Пока Гидеон провожает меня домой, я с изумлением понимаю, что почти не думала о Габриэле на протяжении всего вечера и ни разу о нем не говорила. Пока. Но я не переживаю. Наконец я могу побыть просто Машей, женщиной, а не мамой Габриэля – плакальщицей по Габриэлю. И это нормально. Гидеон берет меня за руку. Меня охватывает искушение пойти домой длинной дорогой, чтобы подольше насладиться происходящим. Ощущением глупого восторга и многообещающих перспектив. Потому что, когда мы дойдем до моей двери, он может просто сказать: «Спасибо, будем на связи», имея в виду историю с Эдит Пиаф, и это окажется вовсе не свиданием. Что бы сделала Китти Мюриэль? Когда заходим ко мне в сад, и за дверью начинает лаять Хайзум, я знаю ответ. Я его целую.


Если плакать лежа на спине, слезы бегут вдоль висков и затекают в уши. Поэтому я лежу в темноте в своей кровати с мокрыми ушами. Я не рыдаю – всего несколько слезинок. Даже не знаю почему. Облегчение, что я по-прежнему знаю, как вести себя в постели с мужчиной? Или страх, что, впустив этого мужчину в свою постель, я больше никогда его не увижу. Хорошие девочки никогда не спят с мужчинами на первом свидании, уж тем более на «возможном» свидании, и я не смею даже думать, как отреагировала бы на это Леди Т. С другой стороны, я прекрасно знаю, что скажет Китти Мюриэль, и улыбаюсь сквозь слезы. Теперь у меня течет из носа, и я вынуждена либо втянуть воздух – не слишком элегантно, – либо встать и посморкаться, рискуя разбудить мужчину в своей кровати. Гидеона. Я пытаюсь нащупать на прикроватном столике пачку салфеток и случайно сталкиваю на пол будильник. Твою мать.

– Эй, – ко мне протягивается и прикасается рука. – Ты пытаешься убежать?

– Нет.

Теперь платок не нужен, потому что в суматохе мне удалось шмыгнуть носом. Надеюсь, он не заметил.

– Хорошо, – отвечает Гидеон, томным от сна или (надеюсь!) страсти голосом, обхватывает меня своей мускулистой рукой пловца и притягивает к себе.

– У меня был маленький сын. Габриэль. Он умер.

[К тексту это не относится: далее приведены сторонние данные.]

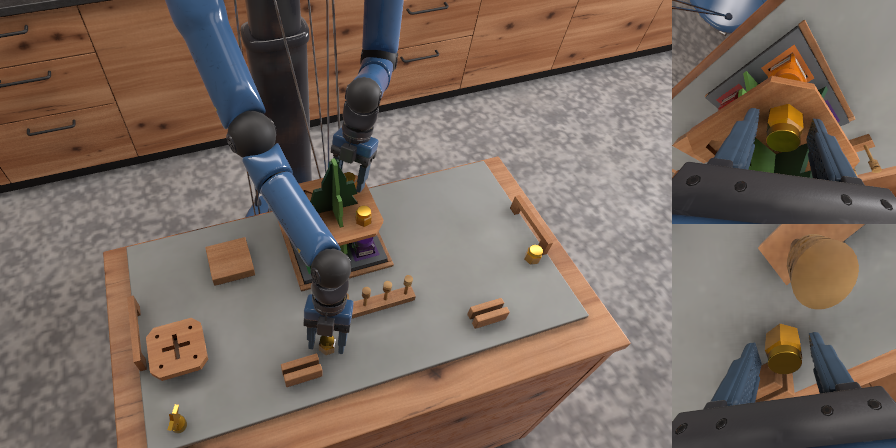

Прекрасно! Какого черта? Все было так хорошо. Он словно выдавил из меня эти слова своими объятиями. Я задерживаю дыхание, дожидаясь, какой эффект произведет мое признание. Объятия не ослабевают. Он наклоняется и целует меня в шею.

– Знаю.

Откуда он знает?

– Откуда ты знаешь?

– Я работал в местной газете. Когда Габриэль утонул, я только начинал. Такую трагическую историю забыть невозможно. И твое лицо я тоже не забыл. Такая уж работа. Связана с лицами.

Он снова целует меня, очень мягко.

– В газете была история и ваша с Габриэлем фотография. Меня тогда поразило, насколько вы похожи – глаза, волосы. В бассейне я тебя не узнал. Лицо казалось смутно знакомым, но откуда, я понять не мог. А потом ты назвала по телефону свое имя, и я вспомнил. У тебя довольно необычная фамилия.

Я чувствую его неуверенность и гадаю, что он скажет дальше.

– Боюсь, я искал тебя в «Гугле», – застенчиво признается он.

Слава богу! Он знает. И все равно пригласил меня на свидание – а теперь я уверена, что это свидание – и по-прежнему здесь. Это не отпугнуло его, как моих предыдущих ухажеров.

– Я не знал, что делать, – продолжил он. – Говорить что-нибудь или нет. В конце концов решил, что если ты захочешь, расскажешь сама, – он крепко сжимает меня. – И я рад, что ты рассказала.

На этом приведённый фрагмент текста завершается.